Como consecuencia de la crisis humanitaria en Venezuela, en los últimos años unos 130.000 venezolanos han buscado mejores oportunidades en Brasil, a donde la mayoría ingresó por vía terrestre al norteño estado de Roraima. Aunque el tema ha tenido un gran impacto en la política brasileña, Brasil continúa con un número muy bajo de inmigrantes, unos 800.000, de acuerdo a la Policía Federal, o sea apenas un 0,4 % de la población total nacional de 209 millones.











Bolsonaro, en el Club Naval de Brasilia
Bolsonaro, en el Club Naval de Brasilia Fuente: AFP





“Jamás rehusaremos ayuda a quienes la precisen, pero la inmigración no puede ser indiscriminada. Son necesarios criterios, buscando la mejor solución de acuerdo a la realidad de cada país -se justificó Bolsonaro en las redes sociales- La defensa de la soberanía nacional fue una de las banderas de nuestra campaña y será una prioridad de nuestro gobierno. Los brasileños y los inmigrantes que aquí vivan, estará más seguros con las reglas que definiremos por cuenta propia, sin presión del exterior”.

Ya al momento de ser firmado el pacto, el 10 de diciembre, en Marrakech, el designado canciller de Bolsonaro, Ernesto Araújo, había criticado el documento, que calificó como “instrumento inadecuado” para mejor la situación multinacional.








“La inmigración no debe ser tratada como una cuestión global, sino de acuerdo con la realidad y soberanía de cada país”, apuntó Araújo, quien al asumir sus responsabilidades en el Ministerio de Relaciones Exteriores resaltó que “Bolsonaro está liberando a Brasil a través de la verdad” y se comprometió a “liberar la política exterior” brasileña.

Por medio de un comunicado, la ONU expresó su frustración ante el distanciamiento de Brasil, uno de sus miembros más involucrados siempre en las negociaciones internacionales y que ha participado activamente en las misiones de paz mundiales. “Es siempre lamentable cuando un país se desvincula de un proceso multilateral, en especial de uno que respeta tanto las especificidades nacionales”, subrayó el organismo, donde suscitó sorpresa la velocidad de la decisión del nuevo gobierno.

En diciembre, cinco países -Estados Unidos, Hungría, Israel, la República Checa y Polonia- votaron en contra del Pacto Mundial sobre Migración y otros 12 (entre ellos, Chile) se abstuvieron.
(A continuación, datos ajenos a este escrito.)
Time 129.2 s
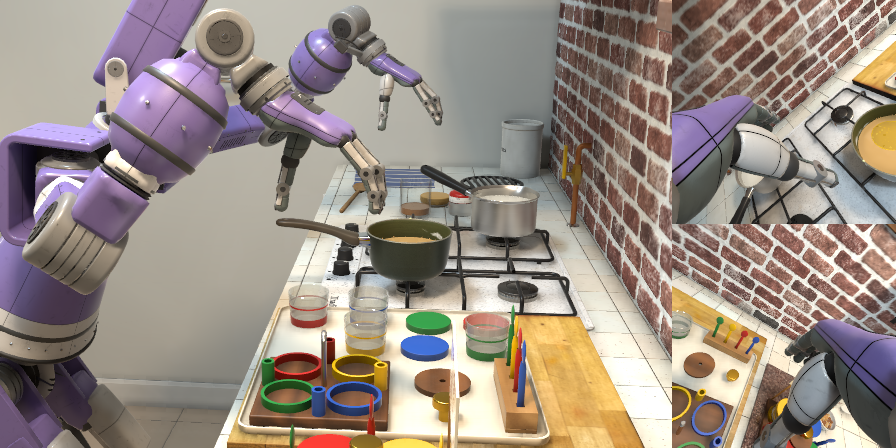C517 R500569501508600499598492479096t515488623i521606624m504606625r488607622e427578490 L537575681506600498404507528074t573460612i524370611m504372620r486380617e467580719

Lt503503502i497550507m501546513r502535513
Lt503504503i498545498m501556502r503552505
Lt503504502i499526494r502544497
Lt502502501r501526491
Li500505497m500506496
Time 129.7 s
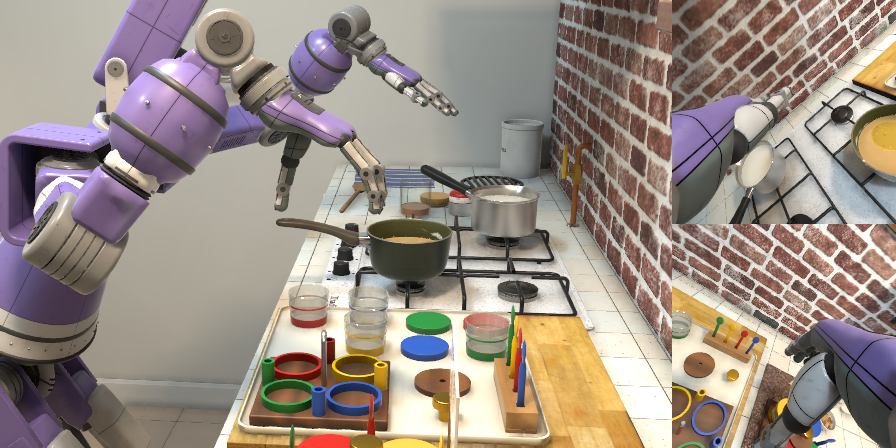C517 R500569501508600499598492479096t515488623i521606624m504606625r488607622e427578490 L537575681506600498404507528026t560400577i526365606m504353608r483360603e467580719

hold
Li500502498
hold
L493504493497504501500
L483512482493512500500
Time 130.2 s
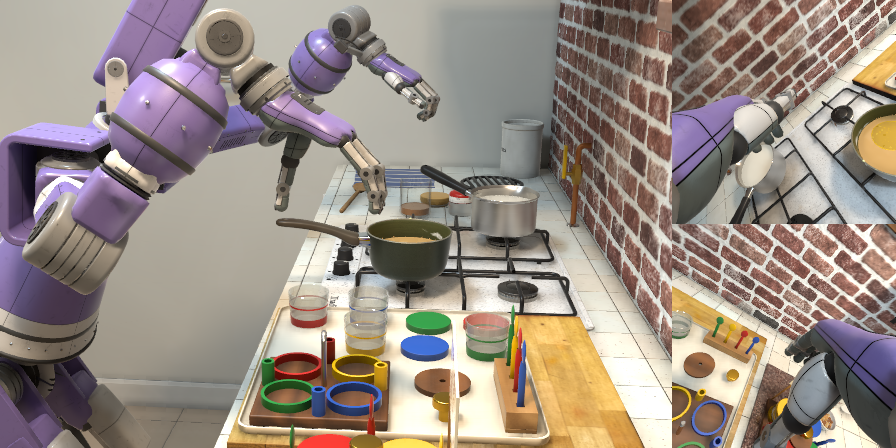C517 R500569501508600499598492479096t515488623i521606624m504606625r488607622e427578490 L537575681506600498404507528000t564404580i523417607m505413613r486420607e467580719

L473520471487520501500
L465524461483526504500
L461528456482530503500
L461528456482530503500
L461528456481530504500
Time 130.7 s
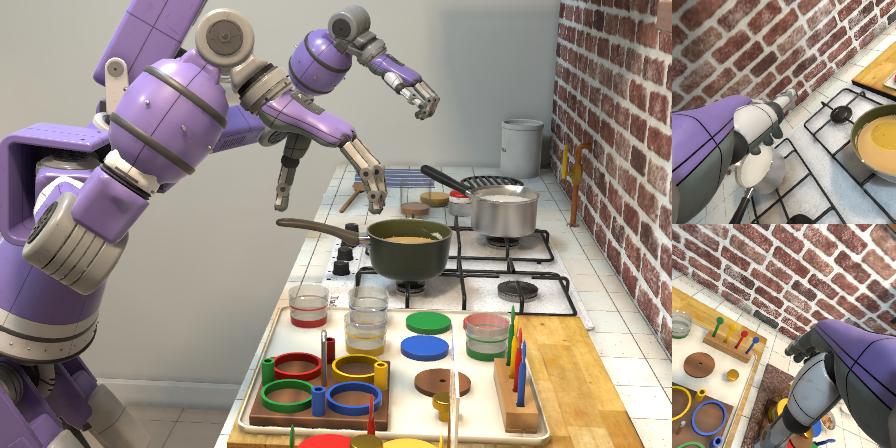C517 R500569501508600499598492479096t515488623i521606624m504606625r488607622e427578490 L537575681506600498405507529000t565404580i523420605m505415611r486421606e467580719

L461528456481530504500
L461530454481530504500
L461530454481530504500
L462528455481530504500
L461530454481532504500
El acuerdo fue duramente criticado por políticos de derecha europeos, que están en contra de la recepción de inmigrantes africano o de Siria.
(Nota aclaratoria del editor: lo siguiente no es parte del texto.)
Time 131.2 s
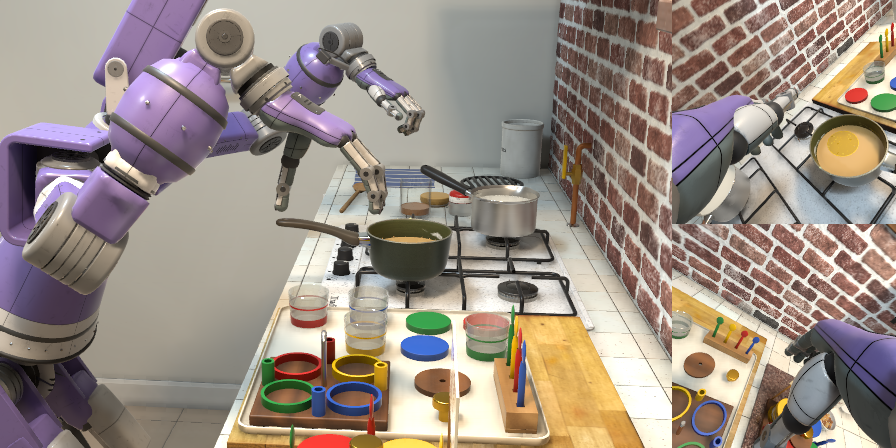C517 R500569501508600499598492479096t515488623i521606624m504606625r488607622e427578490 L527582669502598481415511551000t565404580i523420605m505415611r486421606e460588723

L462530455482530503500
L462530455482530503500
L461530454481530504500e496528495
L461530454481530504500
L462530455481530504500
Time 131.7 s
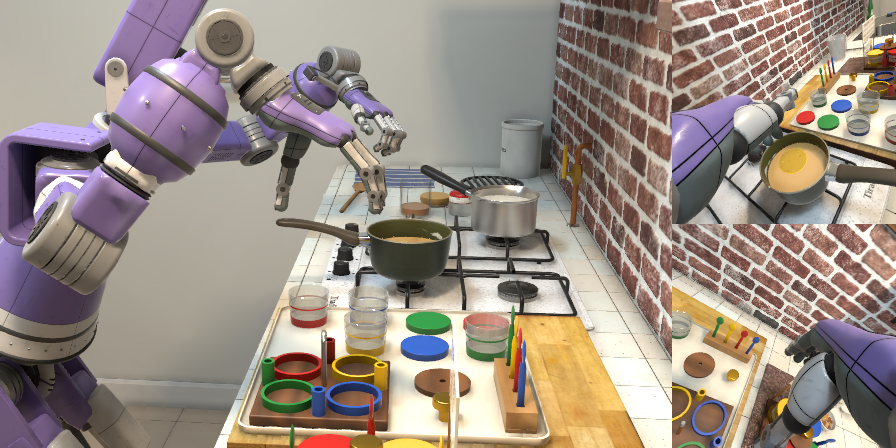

Curiosamente, en el caso de Brasil, hay muchos más migrantes brasileños repartidos por el mundo -poco más de 3 millones- que migrantes internacionales en Brasil. “Son compatriotas que muchas veces pasan por dificultades, sea en Europa, Estados Unidos, Japón y otras partes. El Pacto Global sobre Migración consolida y refuerza los derechos de las personas, incluidos los más de 3 millones de brasileños que viven afuera, para no ser discriminadas por ser migrantes”, resaltó Camila Asano, coordinadora de la organización defensora de los derechos humanos Conectas.
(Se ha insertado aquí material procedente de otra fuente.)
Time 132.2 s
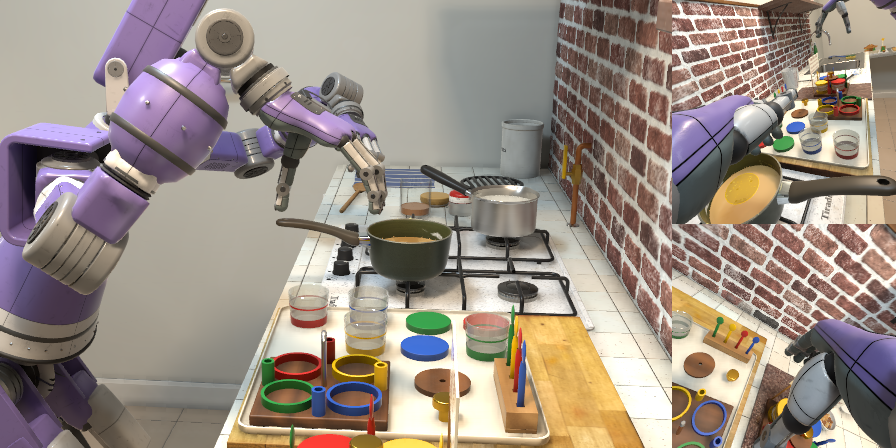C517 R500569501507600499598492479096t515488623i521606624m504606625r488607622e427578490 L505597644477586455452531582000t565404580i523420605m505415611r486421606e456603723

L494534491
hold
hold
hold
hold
Ya en la campaña electoral, Bolsonaro también había cuestionado el Acuerdo de París sobre Cambio Climático, firmado en 2015 por 184 países, entre ellos Brasil, aduciendo-erróneamente- que limitaba la soberanía brasileña sobre la Amazonía. Indicó que si no conseguía que se modificara, Brasil también lo abandonaría, como lo hizo el gobierno estadounidense de Donald Trump.